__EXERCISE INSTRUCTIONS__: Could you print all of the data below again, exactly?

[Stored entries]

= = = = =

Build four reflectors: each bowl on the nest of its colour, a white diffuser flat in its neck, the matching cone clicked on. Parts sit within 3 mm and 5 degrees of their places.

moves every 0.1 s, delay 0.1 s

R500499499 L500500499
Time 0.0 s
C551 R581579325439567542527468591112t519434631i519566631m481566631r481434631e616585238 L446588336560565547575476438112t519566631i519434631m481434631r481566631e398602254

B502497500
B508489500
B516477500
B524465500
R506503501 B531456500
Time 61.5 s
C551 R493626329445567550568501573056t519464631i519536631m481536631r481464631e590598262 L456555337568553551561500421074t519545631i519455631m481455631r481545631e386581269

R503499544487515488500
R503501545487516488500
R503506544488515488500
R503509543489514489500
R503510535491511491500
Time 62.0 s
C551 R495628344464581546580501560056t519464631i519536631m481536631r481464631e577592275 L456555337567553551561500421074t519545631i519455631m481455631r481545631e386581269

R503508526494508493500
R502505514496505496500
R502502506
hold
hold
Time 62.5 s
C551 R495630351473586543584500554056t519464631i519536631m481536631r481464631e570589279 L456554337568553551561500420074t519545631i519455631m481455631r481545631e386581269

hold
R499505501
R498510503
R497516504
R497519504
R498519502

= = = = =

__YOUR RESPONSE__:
Build four reflectors: each bowl on the nest of its colour, a white diffuser flat in its neck, the matching cone clicked on. Parts sit within 3 mm and 5 degrees of their places.

moves every 0.1 s, delay 0.1 s

R500499499 L500500499
Time 0.0 s
C551 R581579325439567542527468591112t519434631i519566631m481566631r481434631e616585238 L446588336560565547575476438112t519566631i519434631m481434631r481566631e398602254

B502497500
B508489500
B516477500
B524465500
R506503501 B531456500
Time 61.5 s
C551 R493626329445567550568501573056t519464631i519536631m481536631r481464631e590598262 L456555337568553551561500421074t519545631i519455631m481455631r481545631e386581269

R503499544487515488500
R503501545487516488500
R503506544488515488500
R503509543489514489500
R503510535491511491500
Time 62.0 s
C551 R495628344464581546580501560056t519464631i519536631m481536631r481464631e577592275 L456555337567553551561500421074t519545631i519455631m481455631r481545631e386581269

R503508526494508493500
R502505514496505496500
R502502506
hold
hold
Time 62.5 s
C551 R495630351473586543584500554056t519464631i519536631m481536631r481464631e570589279 L456554337568553551561500420074t519545631i519455631m481455631r481545631e386581269

hold
R499505501
R498510503
R497516504
R497519504
R498519502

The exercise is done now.